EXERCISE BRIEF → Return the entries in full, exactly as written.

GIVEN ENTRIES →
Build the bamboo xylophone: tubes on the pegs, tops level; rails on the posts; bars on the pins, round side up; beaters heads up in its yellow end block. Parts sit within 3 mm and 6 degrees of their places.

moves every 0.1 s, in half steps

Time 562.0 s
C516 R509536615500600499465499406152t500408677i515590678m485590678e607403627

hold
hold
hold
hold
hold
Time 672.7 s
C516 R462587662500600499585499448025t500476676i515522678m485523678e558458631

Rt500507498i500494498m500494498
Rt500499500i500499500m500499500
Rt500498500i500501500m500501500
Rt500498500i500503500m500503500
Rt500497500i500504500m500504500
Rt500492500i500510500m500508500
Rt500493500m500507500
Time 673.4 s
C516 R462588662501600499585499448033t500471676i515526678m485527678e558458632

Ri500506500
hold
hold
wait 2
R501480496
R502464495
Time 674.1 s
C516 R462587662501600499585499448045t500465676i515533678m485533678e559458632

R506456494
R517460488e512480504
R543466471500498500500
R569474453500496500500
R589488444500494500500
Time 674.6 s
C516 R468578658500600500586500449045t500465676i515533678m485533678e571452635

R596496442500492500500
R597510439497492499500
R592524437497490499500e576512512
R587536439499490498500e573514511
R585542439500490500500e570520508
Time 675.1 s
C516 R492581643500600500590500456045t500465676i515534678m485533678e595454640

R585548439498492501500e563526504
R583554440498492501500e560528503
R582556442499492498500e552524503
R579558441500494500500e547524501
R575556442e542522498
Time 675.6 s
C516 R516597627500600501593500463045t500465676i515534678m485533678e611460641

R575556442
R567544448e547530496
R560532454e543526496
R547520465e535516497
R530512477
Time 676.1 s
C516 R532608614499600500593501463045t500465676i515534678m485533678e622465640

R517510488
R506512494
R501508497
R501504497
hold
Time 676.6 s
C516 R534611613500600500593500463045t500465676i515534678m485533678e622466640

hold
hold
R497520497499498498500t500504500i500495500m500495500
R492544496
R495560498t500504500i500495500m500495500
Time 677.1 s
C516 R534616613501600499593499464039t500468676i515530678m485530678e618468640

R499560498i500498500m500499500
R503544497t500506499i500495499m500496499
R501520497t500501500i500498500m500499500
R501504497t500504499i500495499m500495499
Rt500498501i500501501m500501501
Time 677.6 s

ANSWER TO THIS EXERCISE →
Build the bamboo xylophone: tubes on the pegs, tops level; rails on the posts; bars on the pins, round side up; beaters heads up in its yellow end block. Parts sit within 3 mm and 6 degrees of their places.

moves every 0.1 s, in half steps

Time 562.0 s
C516 R509536615500600499465499406152t500408677i515590678m485590678e607403627

hold
hold
hold
hold
hold
Time 672.7 s
C516 R462587662500600499585499448025t500476676i515522678m485523678e558458631

Rt500507498i500494498m500494498
Rt500499500i500499500m500499500
Rt500498500i500501500m500501500
Rt500498500i500503500m500503500
Rt500497500i500504500m500504500
Rt500492500i500510500m500508500
Rt500493500m500507500
Time 673.4 s
C516 R462588662501600499585499448033t500471676i515526678m485527678e558458632

Ri500506500
hold
hold
wait 2
R501480496
R502464495
Time 674.1 s
C516 R462587662501600499585499448045t500465676i515533678m485533678e559458632

R506456494
R517460488e512480504
R543466471500498500500
R569474453500496500500
R589488444500494500500
Time 674.6 s
C516 R468578658500600500586500449045t500465676i515533678m485533678e571452635

R596496442500492500500
R597510439497492499500
R592524437497490499500e576512512
R587536439499490498500e573514511
R585542439500490500500e570520508
Time 675.1 s
C516 R492581643500600500590500456045t500465676i515534678m485533678e595454640

R585548439498492501500e563526504
R583554440498492501500e560528503
R582556442499492498500e552524503
R579558441500494500500e547524501
R575556442e542522498
Time 675.6 s
C516 R516597627500600501593500463045t500465676i515534678m485533678e611460641

R575556442
R567544448e547530496
R560532454e543526496
R547520465e535516497
R530512477
Time 676.1 s
C516 R532608614499600500593501463045t500465676i515534678m485533678e622465640

R517510488
R506512494
R501508497
R501504497
hold
Time 676.6 s
C516 R534611613500600500593500463045t500465676i515534678m485533678e622466640

hold
hold
R497520497499498498500t500504500i500495500m500495500
R492544496
R495560498t500504500i500495500m500495500
Time 677.1 s
C516 R534616613501600499593499464039t500468676i515530678m485530678e618468640

R499560498i500498500m500499500
R503544497t500506499i500495499m500496499
R501520497t500501500i500498500m500499500
R501504497t500504499i500495499m500495499
Rt500498501i500501501m500501501
Time 677.6 s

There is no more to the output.